Investment trusts: interest distributions: introduction
References to these pages
The following pages (CTM47510 to CTM47596) set out the detail of a new optional tax framework for investment trusts (ITs) investing in interest bearing assets.
Under the tax framework, the regulations (SI2009/2034), made under the powers in FA09/S45, allow an IT with income from interest bearing and certain economically similar assets to receive a tax deduction for any interest distributions made, effectively removing any corporation tax liability that would otherwise arise on interest and similar income.
FA09/S45 also introduces the concept of a prospective investment trust (PIT). This is to allow (subject to certain conditions) an investment trust company (ITC) to make an interest distribution part way through an accounting period (AP), before it has obtained approval status to be an IT at the end of the AP from HMRC (see CTM47515 for a definition of a PIT).

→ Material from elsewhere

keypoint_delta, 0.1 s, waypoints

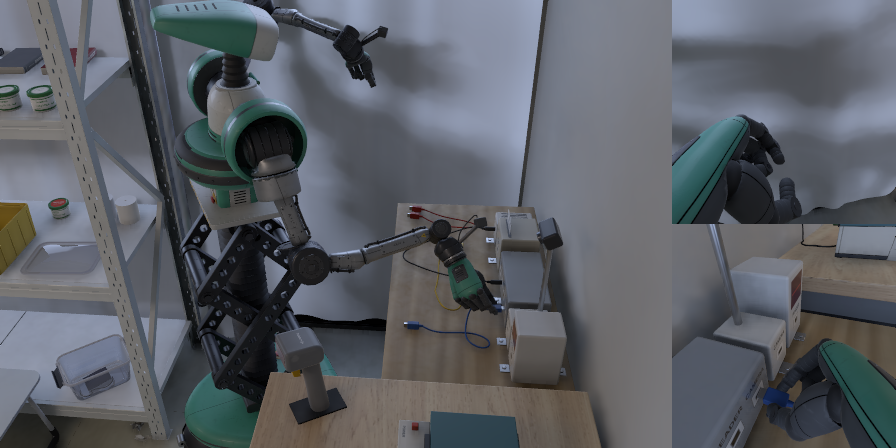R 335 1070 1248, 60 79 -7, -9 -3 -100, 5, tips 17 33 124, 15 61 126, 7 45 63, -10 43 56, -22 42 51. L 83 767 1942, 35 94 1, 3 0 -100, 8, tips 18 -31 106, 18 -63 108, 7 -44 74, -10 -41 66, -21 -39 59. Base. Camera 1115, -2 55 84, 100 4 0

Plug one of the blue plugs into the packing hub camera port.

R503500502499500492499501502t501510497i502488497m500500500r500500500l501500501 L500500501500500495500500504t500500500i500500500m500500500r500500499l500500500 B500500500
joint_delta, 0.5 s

The tax framework moves the point of taxation from the investment trust to the investor so that they are treated as if they had received income directly from an investment in the underlying assets.
Where an IT makes an interest distribution, this income will be treated as the receipt of a payment of interest in the hands of the investor.
Use of the framework is optional and relies on the IT gaining approval, under ICTA88/S842 (1) (explained in CTM47110).
The guidance also explains regulations which allow for alternative means of providing tax information to recipients, where an investment trust makes more than one type of distribution - see CTM47570to CTM47590.
When does the new tax framework apply?
The new tax framework applies to any distributions made on or after the 1 September 2009, subject to various conditions set out in CTM47510.